07/03/07 14:17:22 changed by russ

aha, so we're dying because of one of the articles that has been ingested. sigh.

can you tell me what log the above is from? did i just miss that in plosone.log?

thanks!

07/03/07 14:31:31 changed by ebrown

This is not a search issue. Search is not invoked to browse.

The ArrayIndexOutOfBoundsException? in the plosone.log is exactly what I was seeing when browse was broken in head (0.8) a week or two ago (before I'd done the merge).

I don't think one exception is related to the other. It is possible there are two problems -- I don't know yet.

07/03/07 14:33:11 changed by stevec

yes, in the plosone log. Just search for the timestamp and you can see the trail of errors starting with the ones above. This brings up a couple questions, though... Why does stack 2 work (I wonder if it has a cached, stale version), and how come this didn't show up on the staging servers? Odd.

07/03/07 14:39:02 changed by ebrown

So it was #383 that fixed the bug in milestone:0.7. I doubt [2967] though would impact what's going on with plosone01.

07/03/07 14:41:40 changed by stevec

To clarify, there are two causes for the array exception. I believe the current one is directly related to the Axis problem since it is getting a zero length array from the ArticleInfo? call. The fix I checked in was meant to address an issue where a browseService bean was getting reused between users and thus could contain stale data. I made the bean session scoped and made it check for updated data every time.

07/03/07 14:45:41 changed by ebrown

There were some socket timeouts in the log too -- in relation to browse.
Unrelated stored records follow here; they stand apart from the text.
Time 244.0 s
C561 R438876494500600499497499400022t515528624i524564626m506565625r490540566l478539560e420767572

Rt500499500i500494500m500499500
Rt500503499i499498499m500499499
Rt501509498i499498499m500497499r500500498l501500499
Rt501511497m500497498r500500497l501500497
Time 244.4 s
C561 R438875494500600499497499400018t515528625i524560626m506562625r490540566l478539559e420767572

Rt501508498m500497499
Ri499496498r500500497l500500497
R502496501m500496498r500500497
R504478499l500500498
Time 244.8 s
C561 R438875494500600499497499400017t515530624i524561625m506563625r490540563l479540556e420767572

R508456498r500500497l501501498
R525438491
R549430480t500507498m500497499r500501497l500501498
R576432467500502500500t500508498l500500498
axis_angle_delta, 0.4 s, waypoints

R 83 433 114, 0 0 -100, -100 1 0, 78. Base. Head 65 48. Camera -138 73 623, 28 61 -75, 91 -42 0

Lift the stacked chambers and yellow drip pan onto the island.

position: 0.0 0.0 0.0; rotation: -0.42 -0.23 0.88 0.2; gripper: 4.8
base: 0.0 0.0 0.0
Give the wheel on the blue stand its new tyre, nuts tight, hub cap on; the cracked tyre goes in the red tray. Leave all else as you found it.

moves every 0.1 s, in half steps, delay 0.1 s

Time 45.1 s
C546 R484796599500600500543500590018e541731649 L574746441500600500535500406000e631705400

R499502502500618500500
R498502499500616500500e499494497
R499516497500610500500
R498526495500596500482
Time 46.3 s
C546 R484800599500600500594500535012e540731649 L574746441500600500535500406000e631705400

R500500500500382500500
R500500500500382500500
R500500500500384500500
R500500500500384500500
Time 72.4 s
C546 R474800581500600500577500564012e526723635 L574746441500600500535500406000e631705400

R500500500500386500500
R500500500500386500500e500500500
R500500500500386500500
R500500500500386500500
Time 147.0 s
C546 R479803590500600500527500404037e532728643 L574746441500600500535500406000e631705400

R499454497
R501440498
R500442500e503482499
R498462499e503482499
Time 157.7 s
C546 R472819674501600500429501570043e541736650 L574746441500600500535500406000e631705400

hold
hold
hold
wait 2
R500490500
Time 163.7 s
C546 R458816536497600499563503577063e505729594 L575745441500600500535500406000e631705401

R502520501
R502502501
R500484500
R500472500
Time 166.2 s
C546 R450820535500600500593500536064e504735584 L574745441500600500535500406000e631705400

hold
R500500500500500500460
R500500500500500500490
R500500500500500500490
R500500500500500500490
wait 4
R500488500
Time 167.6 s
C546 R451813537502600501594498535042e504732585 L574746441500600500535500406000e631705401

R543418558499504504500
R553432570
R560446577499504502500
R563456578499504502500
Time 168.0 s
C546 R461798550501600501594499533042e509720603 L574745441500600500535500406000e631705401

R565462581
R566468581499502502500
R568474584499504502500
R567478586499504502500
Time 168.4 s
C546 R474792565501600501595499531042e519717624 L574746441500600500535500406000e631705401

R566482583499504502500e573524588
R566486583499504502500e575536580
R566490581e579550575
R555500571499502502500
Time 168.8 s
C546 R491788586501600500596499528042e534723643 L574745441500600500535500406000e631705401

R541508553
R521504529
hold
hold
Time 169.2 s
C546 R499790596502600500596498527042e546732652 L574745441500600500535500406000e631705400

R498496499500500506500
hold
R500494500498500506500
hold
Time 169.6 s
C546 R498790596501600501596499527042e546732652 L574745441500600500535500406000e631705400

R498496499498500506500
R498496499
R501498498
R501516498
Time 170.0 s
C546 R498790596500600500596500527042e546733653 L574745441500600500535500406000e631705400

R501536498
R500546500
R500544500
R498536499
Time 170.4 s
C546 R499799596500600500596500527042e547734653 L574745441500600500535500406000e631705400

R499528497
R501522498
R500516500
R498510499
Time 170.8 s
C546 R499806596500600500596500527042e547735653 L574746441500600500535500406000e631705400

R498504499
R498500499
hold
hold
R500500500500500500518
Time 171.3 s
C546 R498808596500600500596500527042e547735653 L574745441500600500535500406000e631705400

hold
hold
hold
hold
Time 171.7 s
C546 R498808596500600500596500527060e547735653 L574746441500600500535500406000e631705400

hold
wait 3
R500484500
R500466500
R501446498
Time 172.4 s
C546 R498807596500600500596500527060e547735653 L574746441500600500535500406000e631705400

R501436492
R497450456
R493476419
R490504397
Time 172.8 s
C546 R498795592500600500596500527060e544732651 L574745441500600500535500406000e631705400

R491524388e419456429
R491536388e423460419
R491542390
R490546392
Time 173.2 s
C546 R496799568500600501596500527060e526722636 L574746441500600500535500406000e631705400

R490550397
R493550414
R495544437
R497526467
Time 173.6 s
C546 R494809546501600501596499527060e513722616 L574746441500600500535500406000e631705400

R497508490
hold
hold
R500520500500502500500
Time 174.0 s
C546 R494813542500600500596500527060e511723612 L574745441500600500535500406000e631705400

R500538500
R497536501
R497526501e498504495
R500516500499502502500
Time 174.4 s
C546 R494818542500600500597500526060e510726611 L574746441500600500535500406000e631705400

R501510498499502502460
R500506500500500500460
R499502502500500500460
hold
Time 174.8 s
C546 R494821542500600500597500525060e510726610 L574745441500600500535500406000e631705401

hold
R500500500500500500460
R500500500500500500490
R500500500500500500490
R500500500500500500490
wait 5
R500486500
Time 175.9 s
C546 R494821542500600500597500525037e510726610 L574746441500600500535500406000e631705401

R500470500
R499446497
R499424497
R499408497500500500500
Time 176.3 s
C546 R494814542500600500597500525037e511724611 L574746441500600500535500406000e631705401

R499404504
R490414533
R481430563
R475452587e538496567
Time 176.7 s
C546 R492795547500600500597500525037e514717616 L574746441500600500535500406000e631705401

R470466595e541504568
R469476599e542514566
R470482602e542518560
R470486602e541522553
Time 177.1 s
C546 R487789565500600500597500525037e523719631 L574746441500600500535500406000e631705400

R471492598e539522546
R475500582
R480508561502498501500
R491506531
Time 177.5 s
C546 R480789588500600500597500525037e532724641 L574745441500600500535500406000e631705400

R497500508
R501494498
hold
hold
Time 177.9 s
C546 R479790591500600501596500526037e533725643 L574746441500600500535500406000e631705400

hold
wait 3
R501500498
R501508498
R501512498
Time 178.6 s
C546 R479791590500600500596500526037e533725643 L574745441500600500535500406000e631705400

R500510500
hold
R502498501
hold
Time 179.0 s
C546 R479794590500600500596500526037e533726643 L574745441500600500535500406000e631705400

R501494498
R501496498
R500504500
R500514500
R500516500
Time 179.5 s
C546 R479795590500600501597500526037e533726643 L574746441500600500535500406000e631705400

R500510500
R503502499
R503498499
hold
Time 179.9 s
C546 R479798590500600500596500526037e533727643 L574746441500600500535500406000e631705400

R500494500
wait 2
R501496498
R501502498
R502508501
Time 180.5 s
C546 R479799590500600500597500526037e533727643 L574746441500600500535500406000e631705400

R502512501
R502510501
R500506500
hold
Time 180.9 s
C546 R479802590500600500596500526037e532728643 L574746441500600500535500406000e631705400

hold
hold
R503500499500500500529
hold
I wonder if mulgara or fedora was busy and we just failed. (I don't understand why Java's socket and connection related exceptions don't include the host and port. Stupid....)

07/03/07 15:26:46 changed by ebrown

I believe the validation error is carried across axis from topaz and mulgara regarding an encoding issue in article info:doi/10.1371/journal.pone.0000009. I don't really understand the issue as it seems it must be something very specific as we've not seen this problem before and I can find no reference to the same exception on plosone02 or plostopaz02. I could be wrong, but I don't think it has anything to do with the browse issue.

My suspicion is that the browse issue is due to some network problems. My first inclination is to try restarting and see if that solves the problem.

07/03/07 15:37:00 changed by amit

  • owner changed from ebrown to russ.

That looks like an old article. Russ, did we do a manual cleanup on this anytime?

07/03/07 16:33:35 changed by russ

happy after another restart. thanks for looking into it.

let me know if you want me to give you tickets for things like this in the future, or if i should just keep restarting until it works.

i don't want to hassle you with unfixable random issues, but if you're interested in looking for gremlins i'm happy to leave a stack broken for you to look at when things like this come up...

07/03/07 17:13:03 changed by amit

  • status changed from new to closed.
  • resolution set to fixed.

No, please file tickets after you have done you bit of debugging. It is not a good idea asking folks to restart for a fix.

07/03/07 17:27:43 changed by ronald

This is a bug in mulgara/JRDF. It's trying to validate an XMLLiteral that is already stored in mulgara (and hence was already validated on insert), and that validation is failing. This happens intermittently.

We first saw this a long time ago, and I even added extra logging to mulgara for exactly this. Unfortunately, I can't find any problem with the code. I'm thinking it may be bug in JRDF's RdfXmlParser, but I've looked at the code and haven't seen any problem there either.

Btw., if you look at the logs you'll notice this pops up every now and then (grep for ParseException).